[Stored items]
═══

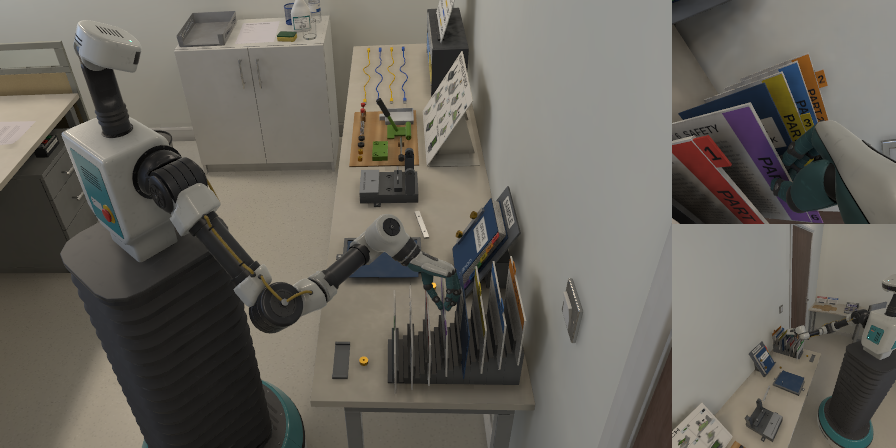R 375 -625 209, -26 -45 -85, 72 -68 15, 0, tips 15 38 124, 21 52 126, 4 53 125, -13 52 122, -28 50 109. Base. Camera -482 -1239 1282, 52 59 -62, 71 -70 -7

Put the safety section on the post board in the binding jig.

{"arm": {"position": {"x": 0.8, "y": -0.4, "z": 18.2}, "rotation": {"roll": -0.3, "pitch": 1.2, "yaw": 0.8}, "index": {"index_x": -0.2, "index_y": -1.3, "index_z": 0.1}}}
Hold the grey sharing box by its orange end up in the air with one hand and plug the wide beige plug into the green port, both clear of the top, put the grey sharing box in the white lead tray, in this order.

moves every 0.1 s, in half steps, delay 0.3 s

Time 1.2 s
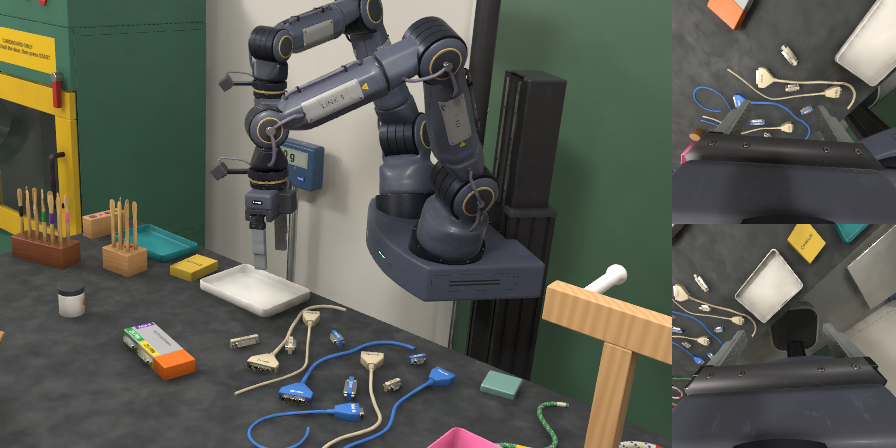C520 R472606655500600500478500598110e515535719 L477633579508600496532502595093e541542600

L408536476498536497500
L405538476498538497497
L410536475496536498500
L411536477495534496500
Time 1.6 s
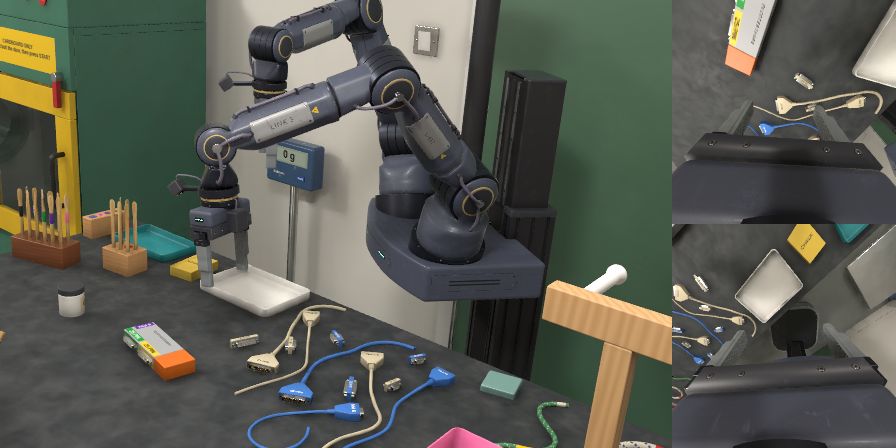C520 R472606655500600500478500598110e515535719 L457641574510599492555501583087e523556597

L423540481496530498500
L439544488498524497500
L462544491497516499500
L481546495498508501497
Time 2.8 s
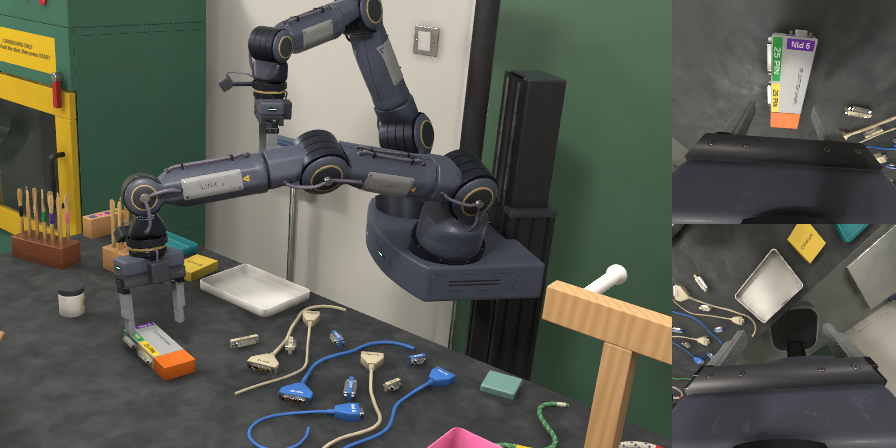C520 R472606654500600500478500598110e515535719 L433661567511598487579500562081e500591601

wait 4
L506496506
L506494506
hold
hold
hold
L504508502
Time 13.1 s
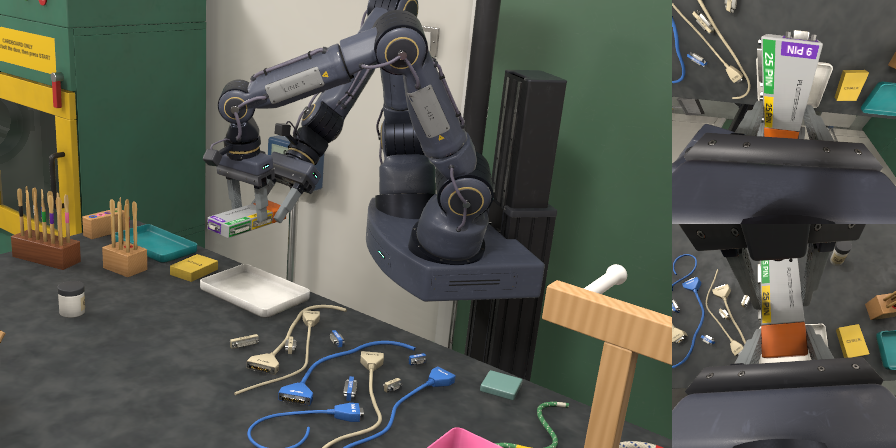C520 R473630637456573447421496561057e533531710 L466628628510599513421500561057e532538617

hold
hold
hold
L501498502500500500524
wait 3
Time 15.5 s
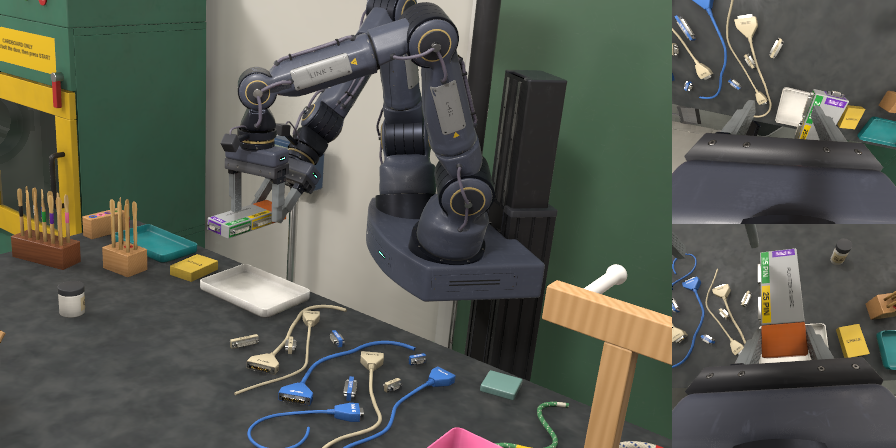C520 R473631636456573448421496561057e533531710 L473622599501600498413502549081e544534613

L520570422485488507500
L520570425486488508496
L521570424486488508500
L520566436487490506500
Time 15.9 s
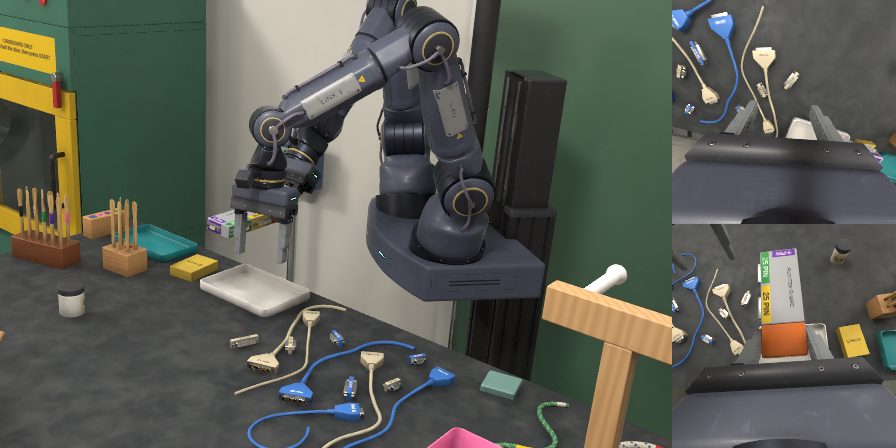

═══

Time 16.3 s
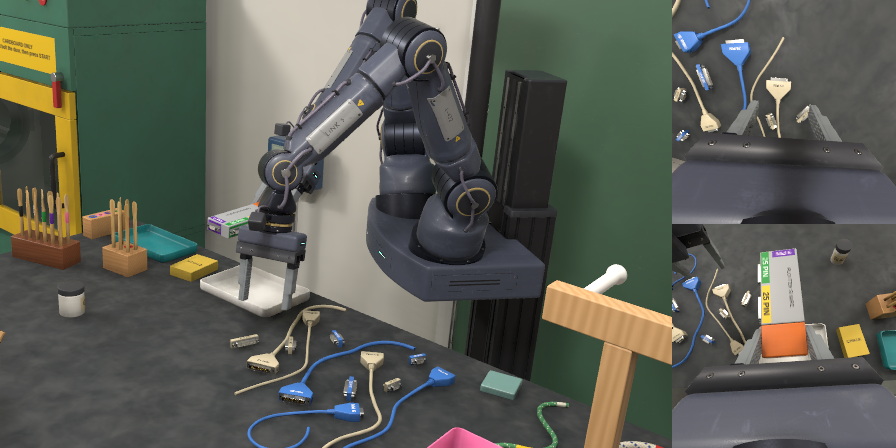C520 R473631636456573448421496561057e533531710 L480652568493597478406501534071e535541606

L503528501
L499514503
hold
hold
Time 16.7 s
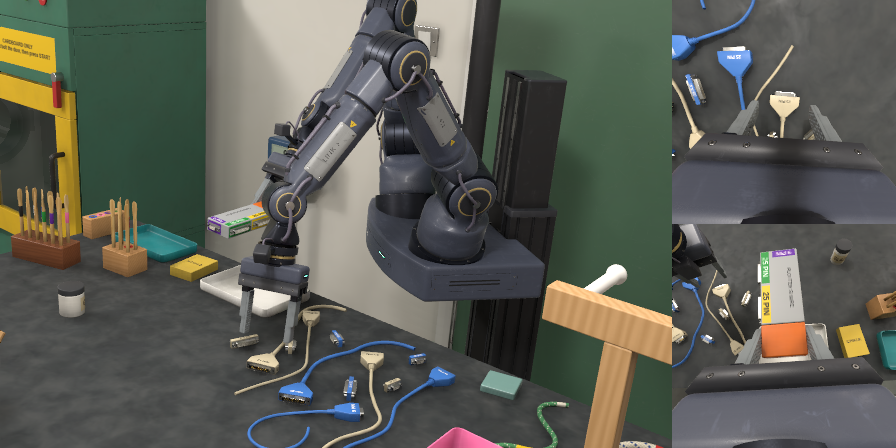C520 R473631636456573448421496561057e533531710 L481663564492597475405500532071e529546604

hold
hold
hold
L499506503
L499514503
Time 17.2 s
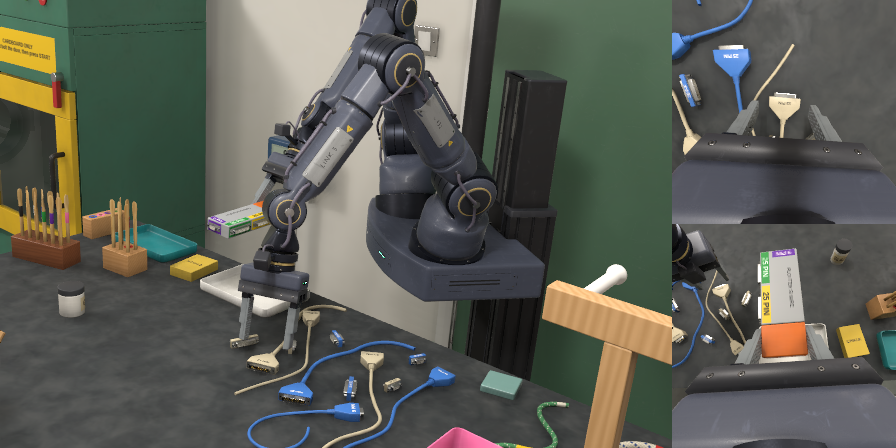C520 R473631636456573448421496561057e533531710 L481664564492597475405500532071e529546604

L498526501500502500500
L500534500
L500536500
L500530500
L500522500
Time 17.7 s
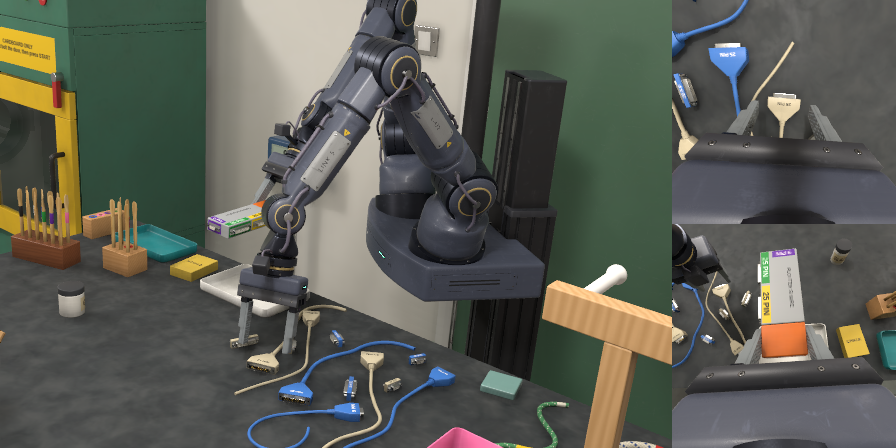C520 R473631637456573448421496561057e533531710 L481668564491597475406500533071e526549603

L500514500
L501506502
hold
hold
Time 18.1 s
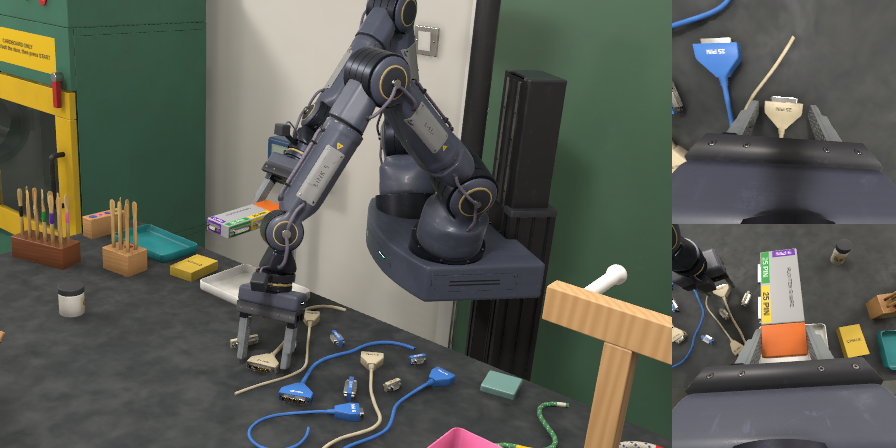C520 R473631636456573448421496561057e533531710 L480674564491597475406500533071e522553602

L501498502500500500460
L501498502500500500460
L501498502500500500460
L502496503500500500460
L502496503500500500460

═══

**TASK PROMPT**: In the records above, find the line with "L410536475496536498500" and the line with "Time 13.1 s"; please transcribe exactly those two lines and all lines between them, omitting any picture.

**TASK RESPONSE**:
L410536475496536498500
L411536477495534496500
Time 1.6 s
C520 R472606655500600500478500598110e515535719 L457641574510599492555501583087e523556597

L423540481496530498500
L439544488498524497500
L462544491497516499500
L481546495498508501497
Time 2.8 s
C520 R472606654500600500478500598110e515535719 L433661567511598487579500562081e500591601

wait 4
L506496506
L506494506
hold
hold
hold
L504508502
Time 13.1 s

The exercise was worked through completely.